## Friday, November 16, 2012

### F# Seq.unfold for recursive structure

When I blogged the CSP style, I was wondering if there a better way to resolve this problem. Today I read through the Roman string generation snippet from F# snippet site. I suddenly realize the Seq.fold and Seq.unfold is something I was chasing for.

Let me first start with the Seq.unfold. The MSDN document only shows how to generate seq from a single point. I am trying to solve is to decompose a complex recursive structure and generate a sequence. A typical complex recursive structure is a tree.
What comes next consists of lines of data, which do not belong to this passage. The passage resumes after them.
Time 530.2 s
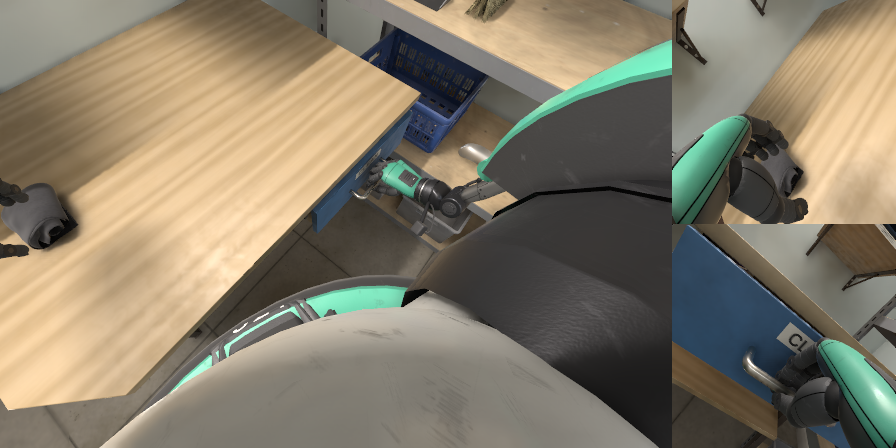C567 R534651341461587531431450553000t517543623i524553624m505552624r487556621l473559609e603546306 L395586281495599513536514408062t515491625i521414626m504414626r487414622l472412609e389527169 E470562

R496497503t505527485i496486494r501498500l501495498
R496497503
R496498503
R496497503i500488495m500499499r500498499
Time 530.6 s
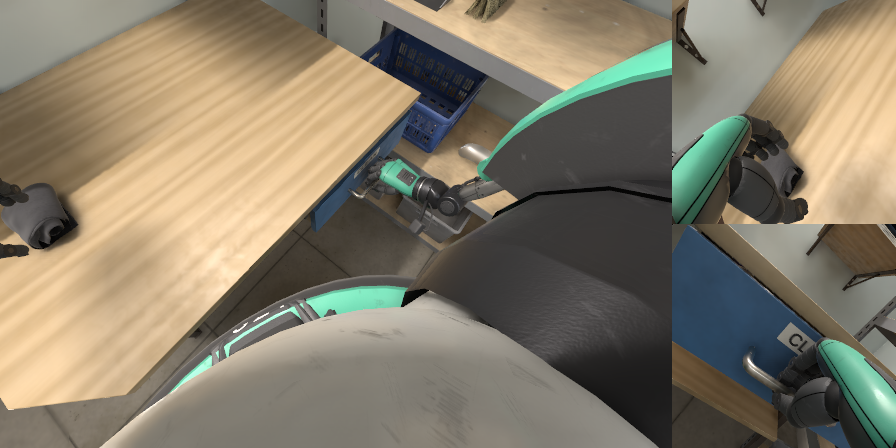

The tree definition is shown like the following:

`````` type NodeType = int
type BinaryTree =
| Nil
| Node of NodeType * BinaryTree * BinaryTree
let tree = Node(5,
Node(42,
Node(3, Nil, Nil),
Node(2, Nil, Nil)),
Node(4,
Node(13,
Node(14, Nil, Nil),
Node(16, Nil, Nil)),
Node(12,
Node(15, Nil, Nil),
Node(21,
Node(22, Nil, Nil),
Nil))))
``````

• The first sample is to traverse the tree by layer. Do you notice where is the queue? :-)
`````` let f state =
match state with
| [] -> None
| h::t ->
match h with
| Nil -> None
| Node(v, Nil, Nil) -> Some (v, t)
| Node(v, subTree, Nil)
| Node(v, Nil, subTree) -> Some (v, t@[subTree])
| Node(v, l, r) -> Some (v, t@[l;r])
Seq.unfold generator2 [tree]
|> Seq.toList
``````
• The second sample is to change the code a little bit and see what can happen.. :-). You can run the code and see if the output is same to pre-order traversal.
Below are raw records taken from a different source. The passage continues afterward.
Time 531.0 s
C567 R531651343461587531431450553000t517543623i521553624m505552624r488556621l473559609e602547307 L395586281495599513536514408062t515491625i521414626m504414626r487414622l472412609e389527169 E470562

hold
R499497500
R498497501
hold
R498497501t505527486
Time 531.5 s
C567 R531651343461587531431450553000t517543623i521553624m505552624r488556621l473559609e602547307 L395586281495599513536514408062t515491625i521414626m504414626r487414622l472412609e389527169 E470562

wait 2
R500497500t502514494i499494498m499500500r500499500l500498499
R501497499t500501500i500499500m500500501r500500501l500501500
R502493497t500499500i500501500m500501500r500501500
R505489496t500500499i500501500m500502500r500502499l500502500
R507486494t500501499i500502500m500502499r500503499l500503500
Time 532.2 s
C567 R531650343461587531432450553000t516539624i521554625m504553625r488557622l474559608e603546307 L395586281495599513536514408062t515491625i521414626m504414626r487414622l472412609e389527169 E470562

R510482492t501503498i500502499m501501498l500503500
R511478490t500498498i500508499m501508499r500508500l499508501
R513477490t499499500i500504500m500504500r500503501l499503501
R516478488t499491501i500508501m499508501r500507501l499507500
`````` let generator2 state =
match state with
| [] -> None
| h::t ->
match h with
| Nil -> None
| Node(v, Nil, Nil) -> Some (v, t)
| Node(v, subTree, Nil)
| Node(v, Nil, subTree) -> Some (v, [subTree]@t)
| Node(v, l, r) -> Some (v, [l;r]@t)
Seq.unfold generator2 [tree]
|> Seq.toList
``````

It is getting late, I will come back to give more samples using the powerful Seq.fold and Seq.unfold.